Human Machine Co-Adaptation Model and Its Convergence Analysis
Steven W. Su, Yaqi Li, Kairui Guo, Rob Duffield
TL;DR
This paper develops a two-agent cooperative MDP (CaMDP) framework to model human-machine co-adaptation in robot-assisted rehabilitation and provides sufficient conditions for convergence to a unique Nash equilibrium, as well as strategies to handle multiple equilibria. It introduces structured results for policy improvement under alternating updates, analyses the uniqueness of NE with dominance conditions, and proposes less-greedy and model-simplification techniques to improve convergence and reduce switching costs.
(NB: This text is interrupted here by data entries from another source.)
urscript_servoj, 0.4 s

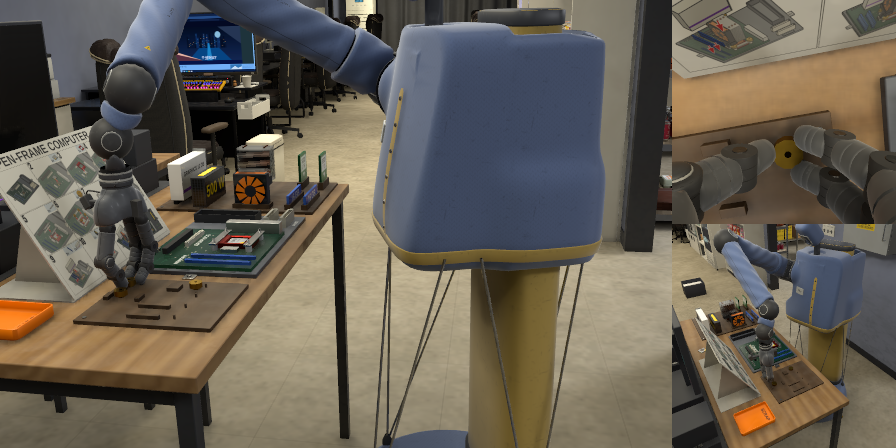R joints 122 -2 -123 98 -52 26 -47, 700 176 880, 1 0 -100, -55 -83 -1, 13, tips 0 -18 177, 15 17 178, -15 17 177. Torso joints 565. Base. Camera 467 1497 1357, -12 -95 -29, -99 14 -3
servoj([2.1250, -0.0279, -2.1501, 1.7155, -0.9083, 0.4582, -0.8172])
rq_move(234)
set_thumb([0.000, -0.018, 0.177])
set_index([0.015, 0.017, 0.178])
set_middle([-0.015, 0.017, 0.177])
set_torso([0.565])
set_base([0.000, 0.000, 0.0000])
Through extensive numerical experiments, the authors validate convergence criteria, demonstrate how large discount factors and partial observability affect outcomes, and show that epsilon-greedy updates can reach the global optimum in challenging CAMDP settings. The work advances theoretical foundations and practical algorithms for robust, cooperative reinforcement learning in rehabilitative human-machine interfaces, with implications for safety, explainability, and real-time adaptability.
Abstract
The key to robot-assisted rehabilitation lies in the design of the human-machine interface, which must accommodate the needs of both patients and machines. Current interface designs primarily focus on machine control algorithms, often requiring patients to spend considerable time adapting. In this paper, we introduce a novel approach based on the Cooperative Adaptive Markov Decision Process (CAMDPs) model to address the fundamental aspects of the interactive learning process, offering theoretical insights and practical guidance. We establish sufficient conditions for the convergence of CAMDPs and ensure the uniqueness of Nash equilibrium points. Leveraging these conditions, we guarantee the system's convergence to a unique Nash equilibrium point. Furthermore, we explore scenarios with multiple Nash equilibrium points, devising strategies to adjust both Value Evaluation and Policy Improvement algorithms to enhance the likelihood of converging to the global minimal Nash equilibrium point. Through numerical experiments, we illustrate the effectiveness of the proposed conditions and algorithms, demonstrating their applicability and robustness in practical settings. The proposed conditions for convergence and the identification of a unique optimal Nash equilibrium contribute to the development of more effective adaptive systems for human users in robot-assisted rehabilitation.